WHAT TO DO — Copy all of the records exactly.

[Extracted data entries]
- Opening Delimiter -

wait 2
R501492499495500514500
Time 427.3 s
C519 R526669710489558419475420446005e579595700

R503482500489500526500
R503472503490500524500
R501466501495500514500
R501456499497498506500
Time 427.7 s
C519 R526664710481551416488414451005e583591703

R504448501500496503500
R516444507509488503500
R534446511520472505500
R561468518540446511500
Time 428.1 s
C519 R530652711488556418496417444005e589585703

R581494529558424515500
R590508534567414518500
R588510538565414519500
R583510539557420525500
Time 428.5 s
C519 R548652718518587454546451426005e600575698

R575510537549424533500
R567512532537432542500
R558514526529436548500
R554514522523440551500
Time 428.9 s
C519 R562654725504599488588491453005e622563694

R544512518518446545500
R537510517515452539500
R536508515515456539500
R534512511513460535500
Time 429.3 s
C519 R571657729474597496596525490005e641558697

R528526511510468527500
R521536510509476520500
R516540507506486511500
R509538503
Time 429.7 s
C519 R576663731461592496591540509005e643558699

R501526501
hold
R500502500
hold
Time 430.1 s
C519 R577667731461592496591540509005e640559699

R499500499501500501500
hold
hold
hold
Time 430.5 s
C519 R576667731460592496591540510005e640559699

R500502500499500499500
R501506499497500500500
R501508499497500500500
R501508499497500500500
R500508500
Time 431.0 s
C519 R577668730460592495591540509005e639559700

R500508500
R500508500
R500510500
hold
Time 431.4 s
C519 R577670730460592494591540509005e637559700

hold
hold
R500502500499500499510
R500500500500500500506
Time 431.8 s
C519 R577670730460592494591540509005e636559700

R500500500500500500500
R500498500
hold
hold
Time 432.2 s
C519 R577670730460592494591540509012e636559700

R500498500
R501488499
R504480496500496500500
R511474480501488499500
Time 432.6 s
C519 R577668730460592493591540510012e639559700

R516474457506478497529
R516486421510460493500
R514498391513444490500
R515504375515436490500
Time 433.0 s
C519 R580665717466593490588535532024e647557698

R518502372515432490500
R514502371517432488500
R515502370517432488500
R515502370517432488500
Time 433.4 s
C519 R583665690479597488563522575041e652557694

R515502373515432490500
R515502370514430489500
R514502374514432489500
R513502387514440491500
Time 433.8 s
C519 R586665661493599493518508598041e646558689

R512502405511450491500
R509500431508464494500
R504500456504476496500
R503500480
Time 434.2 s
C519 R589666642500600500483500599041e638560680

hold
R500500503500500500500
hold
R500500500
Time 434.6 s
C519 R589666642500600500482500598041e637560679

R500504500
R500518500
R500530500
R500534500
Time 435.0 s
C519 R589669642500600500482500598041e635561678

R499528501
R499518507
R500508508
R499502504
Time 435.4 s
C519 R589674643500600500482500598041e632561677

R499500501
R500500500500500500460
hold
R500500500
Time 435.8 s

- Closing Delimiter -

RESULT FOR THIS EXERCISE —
wait 2
R501492499495500514500
Time 427.3 s
C519 R526669710489558419475420446005e579595700

R503482500489500526500
R503472503490500524500
R501466501495500514500
R501456499497498506500
Time 427.7 s
C519 R526664710481551416488414451005e583591703

R504448501500496503500
R516444507509488503500
R534446511520472505500
R561468518540446511500
Time 428.1 s
C519 R530652711488556418496417444005e589585703

R581494529558424515500
R590508534567414518500
R588510538565414519500
R583510539557420525500
Time 428.5 s
C519 R548652718518587454546451426005e600575698

R575510537549424533500
R567512532537432542500
R558514526529436548500
R554514522523440551500
Time 428.9 s
C519 R562654725504599488588491453005e622563694

R544512518518446545500
R537510517515452539500
R536508515515456539500
R534512511513460535500
Time 429.3 s
C519 R571657729474597496596525490005e641558697

R528526511510468527500
R521536510509476520500
R516540507506486511500
R509538503
Time 429.7 s
C519 R576663731461592496591540509005e643558699

R501526501
hold
R500502500
hold
Time 430.1 s
C519 R577667731461592496591540509005e640559699

R499500499501500501500
hold
hold
hold
Time 430.5 s
C519 R576667731460592496591540510005e640559699

R500502500499500499500
R501506499497500500500
R501508499497500500500
R501508499497500500500
R500508500
Time 431.0 s
C519 R577668730460592495591540509005e639559700

R500508500
R500508500
R500510500
hold
Time 431.4 s
C519 R577670730460592494591540509005e637559700

hold
hold
R500502500499500499510
R500500500500500500506
Time 431.8 s
C519 R577670730460592494591540509005e636559700

R500500500500500500500
R500498500
hold
hold
Time 432.2 s
C519 R577670730460592494591540509012e636559700

R500498500
R501488499
R504480496500496500500
R511474480501488499500
Time 432.6 s
C519 R577668730460592493591540510012e639559700

R516474457506478497529
R516486421510460493500
R514498391513444490500
R515504375515436490500
Time 433.0 s
C519 R580665717466593490588535532024e647557698

R518502372515432490500
R514502371517432488500
R515502370517432488500
R515502370517432488500
Time 433.4 s
C519 R583665690479597488563522575041e652557694

R515502373515432490500
R515502370514430489500
R514502374514432489500
R513502387514440491500
Time 433.8 s
C519 R586665661493599493518508598041e646558689

R512502405511450491500
R509500431508464494500
R504500456504476496500
R503500480
Time 434.2 s
C519 R589666642500600500483500599041e638560680

hold
R500500503500500500500
hold
R500500500
Time 434.6 s
C519 R589666642500600500482500598041e637560679

R500504500
R500518500
R500530500
R500534500
Time 435.0 s
C519 R589669642500600500482500598041e635561678

R499528501
R499518507
R500508508
R499502504
Time 435.4 s
C519 R589674643500600500482500598041e632561677

R499500501
R500500500500500500460
hold
R500500500
Time 435.8 s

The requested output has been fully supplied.